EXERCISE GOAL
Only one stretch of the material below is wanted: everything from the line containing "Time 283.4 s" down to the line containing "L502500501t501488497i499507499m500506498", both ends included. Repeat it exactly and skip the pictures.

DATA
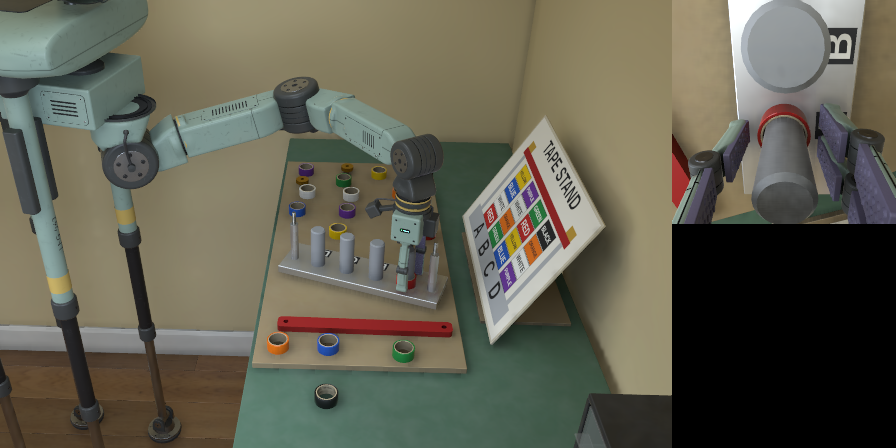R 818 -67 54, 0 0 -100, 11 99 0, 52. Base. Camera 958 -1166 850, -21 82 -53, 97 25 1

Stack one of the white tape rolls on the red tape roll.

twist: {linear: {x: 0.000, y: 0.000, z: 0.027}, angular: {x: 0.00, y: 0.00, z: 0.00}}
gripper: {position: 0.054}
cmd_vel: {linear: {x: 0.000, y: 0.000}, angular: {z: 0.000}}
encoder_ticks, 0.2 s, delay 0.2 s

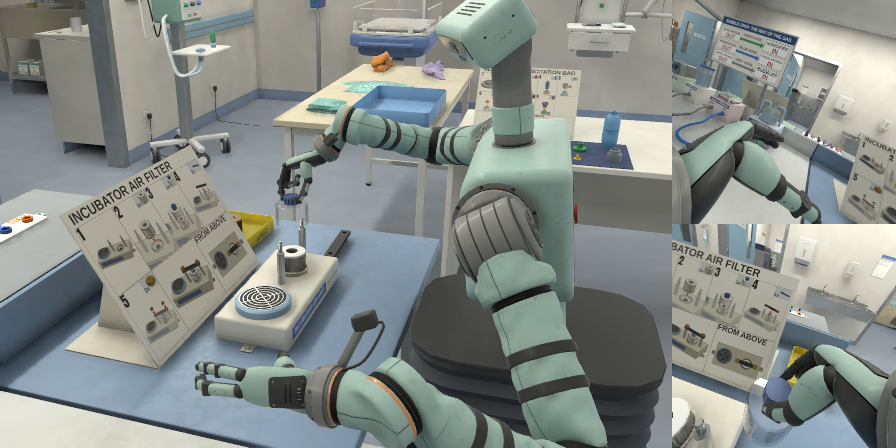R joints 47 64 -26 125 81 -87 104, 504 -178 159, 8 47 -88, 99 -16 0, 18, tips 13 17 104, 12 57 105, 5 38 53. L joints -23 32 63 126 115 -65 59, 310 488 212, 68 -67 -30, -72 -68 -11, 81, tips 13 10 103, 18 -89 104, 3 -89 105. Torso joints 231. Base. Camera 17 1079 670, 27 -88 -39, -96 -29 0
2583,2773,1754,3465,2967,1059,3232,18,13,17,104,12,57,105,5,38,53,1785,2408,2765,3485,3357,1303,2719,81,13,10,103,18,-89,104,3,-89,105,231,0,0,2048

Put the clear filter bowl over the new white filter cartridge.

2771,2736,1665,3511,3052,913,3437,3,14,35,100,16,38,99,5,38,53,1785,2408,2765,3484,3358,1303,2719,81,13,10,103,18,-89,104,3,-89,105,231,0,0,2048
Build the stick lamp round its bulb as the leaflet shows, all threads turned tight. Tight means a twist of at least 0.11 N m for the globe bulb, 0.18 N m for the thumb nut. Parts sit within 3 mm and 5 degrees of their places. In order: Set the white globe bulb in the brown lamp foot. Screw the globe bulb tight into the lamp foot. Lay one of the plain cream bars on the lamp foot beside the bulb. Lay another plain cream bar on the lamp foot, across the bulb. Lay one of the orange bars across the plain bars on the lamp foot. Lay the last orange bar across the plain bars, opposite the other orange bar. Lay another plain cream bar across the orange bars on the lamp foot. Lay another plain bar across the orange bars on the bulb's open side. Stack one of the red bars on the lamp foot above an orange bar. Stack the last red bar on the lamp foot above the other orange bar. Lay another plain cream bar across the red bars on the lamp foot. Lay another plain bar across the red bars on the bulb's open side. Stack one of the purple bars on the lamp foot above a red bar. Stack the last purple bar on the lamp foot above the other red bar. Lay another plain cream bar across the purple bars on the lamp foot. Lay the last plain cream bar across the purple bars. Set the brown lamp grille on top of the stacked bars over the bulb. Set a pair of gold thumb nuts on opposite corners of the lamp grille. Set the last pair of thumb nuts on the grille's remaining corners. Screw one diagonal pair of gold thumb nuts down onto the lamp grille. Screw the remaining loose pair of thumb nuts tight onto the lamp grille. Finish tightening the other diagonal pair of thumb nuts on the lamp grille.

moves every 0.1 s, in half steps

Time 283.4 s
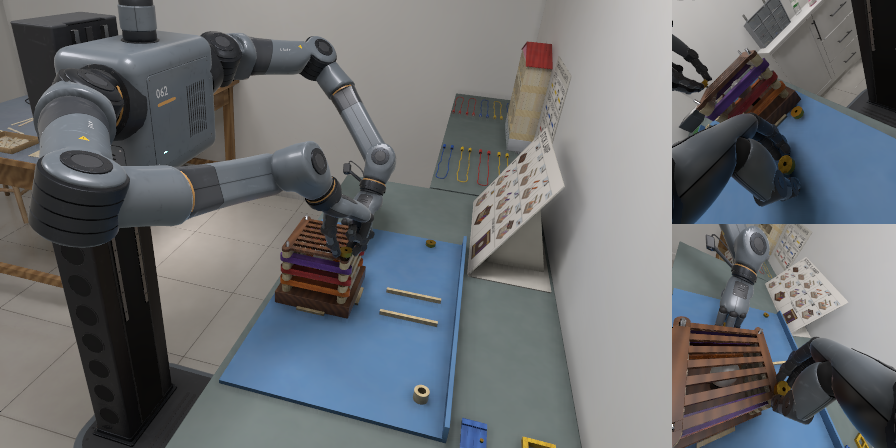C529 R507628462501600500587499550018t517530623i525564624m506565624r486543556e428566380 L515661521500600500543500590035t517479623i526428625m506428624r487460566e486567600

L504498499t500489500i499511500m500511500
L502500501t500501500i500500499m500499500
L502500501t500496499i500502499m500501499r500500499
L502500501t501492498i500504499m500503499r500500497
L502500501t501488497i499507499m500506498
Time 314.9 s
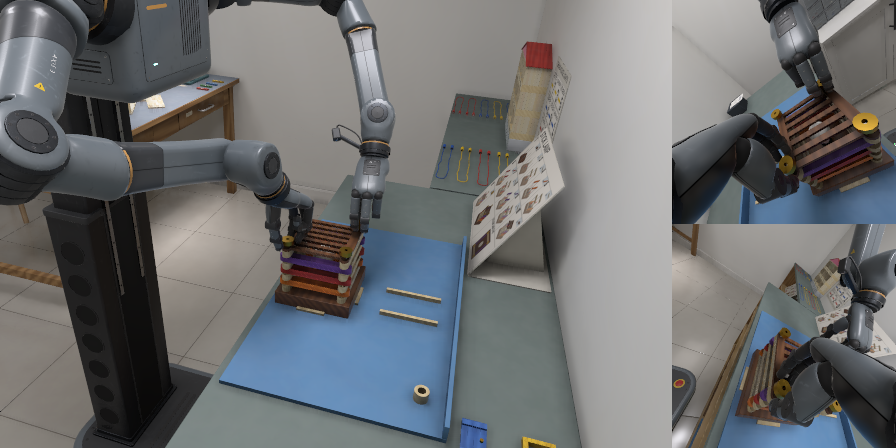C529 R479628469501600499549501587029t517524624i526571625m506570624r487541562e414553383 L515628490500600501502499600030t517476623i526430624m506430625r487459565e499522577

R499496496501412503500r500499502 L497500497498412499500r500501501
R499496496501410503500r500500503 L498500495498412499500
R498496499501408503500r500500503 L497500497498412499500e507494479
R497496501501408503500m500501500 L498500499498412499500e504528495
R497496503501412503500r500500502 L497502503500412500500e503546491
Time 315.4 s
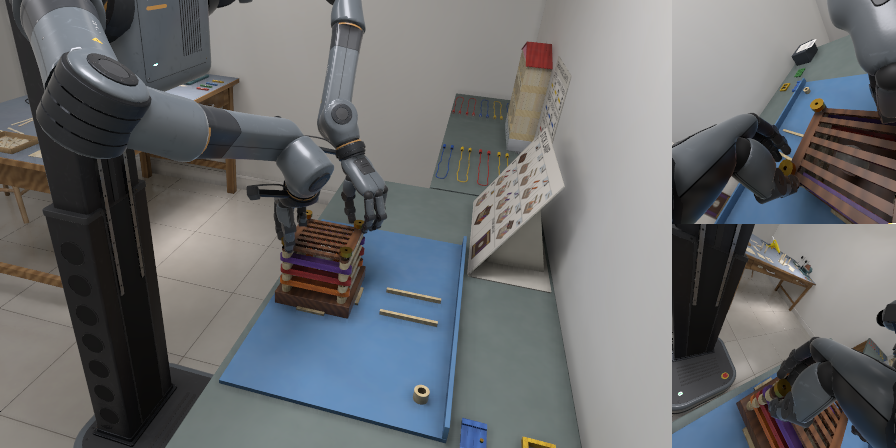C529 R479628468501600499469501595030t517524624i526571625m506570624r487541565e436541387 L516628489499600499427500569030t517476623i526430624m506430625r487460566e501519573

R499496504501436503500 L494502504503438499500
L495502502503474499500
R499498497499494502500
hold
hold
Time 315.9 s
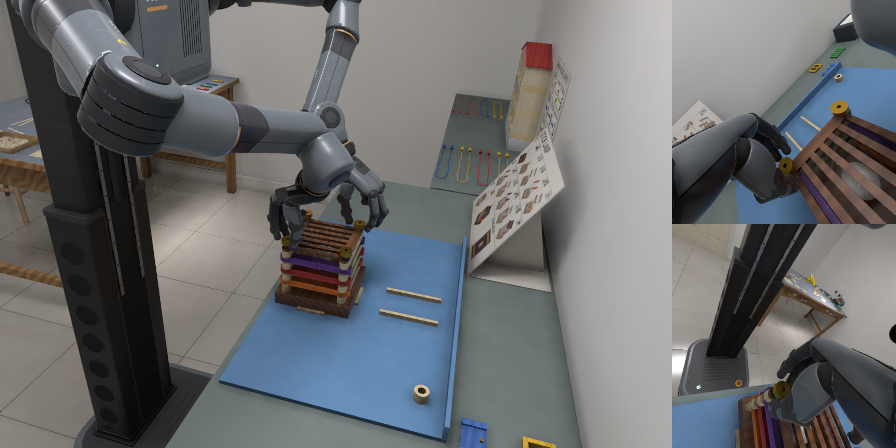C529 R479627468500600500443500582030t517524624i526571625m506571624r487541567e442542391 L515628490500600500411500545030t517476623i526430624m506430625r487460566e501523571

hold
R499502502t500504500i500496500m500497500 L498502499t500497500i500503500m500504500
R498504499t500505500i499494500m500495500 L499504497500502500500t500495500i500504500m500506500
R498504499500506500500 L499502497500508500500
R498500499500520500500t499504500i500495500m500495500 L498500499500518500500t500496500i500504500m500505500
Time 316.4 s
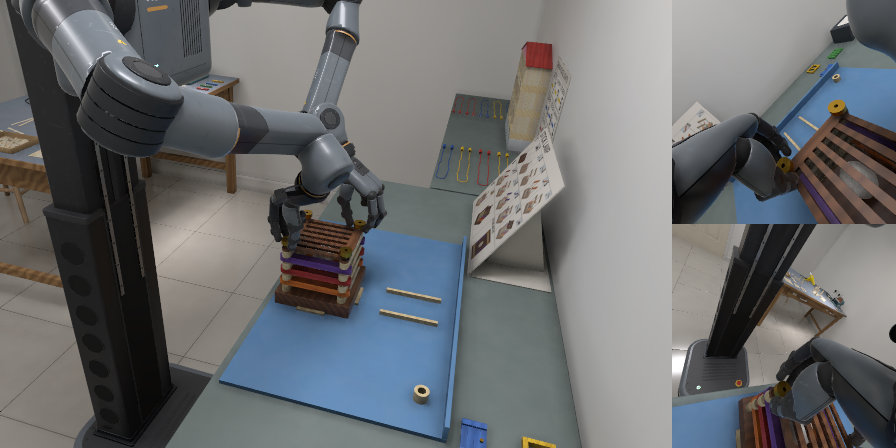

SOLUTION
Time 283.4 s
C529 R507628462501600500587499550018t517530623i525564624m506565624r486543556e428566380 L515661521500600500543500590035t517479623i526428625m506428624r487460566e486567600

L504498499t500489500i499511500m500511500
L502500501t500501500i500500499m500499500
L502500501t500496499i500502499m500501499r500500499
L502500501t501492498i500504499m500503499r500500497
L502500501t501488497i499507499m500506498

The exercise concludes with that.